FORDSM_120506_021
Existing comment: Lincoln in Washington:

President-Elect Abraham Lincoln:
In November 1860, a sharply divided electorate chose Abraham Lincoln as the nation's 16th president. The Illinois Republican won barely 40% of the vote in a four-way contest. His party's opposition to the spread of slavery led by South Carolina, six weeks later, to secede from the Union. Six other Southern states followed -- with eight more slaveholding states handing in the balance as Lincoln prepared to assume the presidency.

The Road to Washington:
On February 11, 1861, Lincoln departed his hometown of Springfield, Illinois for a twelve-day rail journey to Washington.
At Philadelphia's Independence Hall, Lincoln raised the American flag and spoke of the tenet of freedom outlined in the Declaration of Independence.
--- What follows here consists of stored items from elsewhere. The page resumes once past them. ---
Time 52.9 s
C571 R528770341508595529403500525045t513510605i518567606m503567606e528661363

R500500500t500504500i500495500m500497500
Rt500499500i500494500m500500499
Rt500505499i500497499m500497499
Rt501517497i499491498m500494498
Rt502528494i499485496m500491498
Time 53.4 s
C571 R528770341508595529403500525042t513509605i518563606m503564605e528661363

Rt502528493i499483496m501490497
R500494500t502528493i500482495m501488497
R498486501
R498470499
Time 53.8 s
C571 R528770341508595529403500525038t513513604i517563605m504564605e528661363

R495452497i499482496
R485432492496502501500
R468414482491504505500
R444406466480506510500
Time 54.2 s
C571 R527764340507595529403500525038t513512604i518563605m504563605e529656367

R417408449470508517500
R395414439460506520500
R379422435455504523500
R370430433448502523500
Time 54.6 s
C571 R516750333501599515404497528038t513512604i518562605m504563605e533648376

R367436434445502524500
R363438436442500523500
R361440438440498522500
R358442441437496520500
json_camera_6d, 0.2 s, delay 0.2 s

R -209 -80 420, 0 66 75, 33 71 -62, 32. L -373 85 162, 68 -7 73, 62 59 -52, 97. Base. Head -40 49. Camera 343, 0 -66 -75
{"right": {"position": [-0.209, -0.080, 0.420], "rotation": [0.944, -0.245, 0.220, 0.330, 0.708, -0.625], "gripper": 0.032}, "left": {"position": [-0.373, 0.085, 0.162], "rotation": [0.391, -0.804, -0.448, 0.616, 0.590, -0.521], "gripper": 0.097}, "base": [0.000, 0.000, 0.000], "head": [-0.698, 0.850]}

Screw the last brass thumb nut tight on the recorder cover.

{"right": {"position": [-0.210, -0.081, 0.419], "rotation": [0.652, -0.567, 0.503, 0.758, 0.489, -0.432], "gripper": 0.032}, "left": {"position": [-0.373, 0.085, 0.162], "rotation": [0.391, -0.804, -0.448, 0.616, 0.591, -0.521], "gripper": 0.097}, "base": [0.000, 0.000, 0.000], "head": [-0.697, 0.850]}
He concluded with a promise: "If this country cannot be saved without giving up that principle ... I would rather be assassinated on this spot than to surrender it."
"What would the nation think of its President stealing into the capital like a thief in the night?" -- Abraham Lincoln

The Making of a Legend:
In Philadelphia, Lincoln learned of a plot to murder him two days later in Baltimore. His advisors convinced the reluctant president-elect to cut his journey short and take a night train for Washington.
A New York Times reporter, Joseph Howard, claimed that Lincoln arrived in Washington disguised in "a Scotch plaid cap and a very long military cloak." The story was false, which didn't prevent other journals from reporting it as true.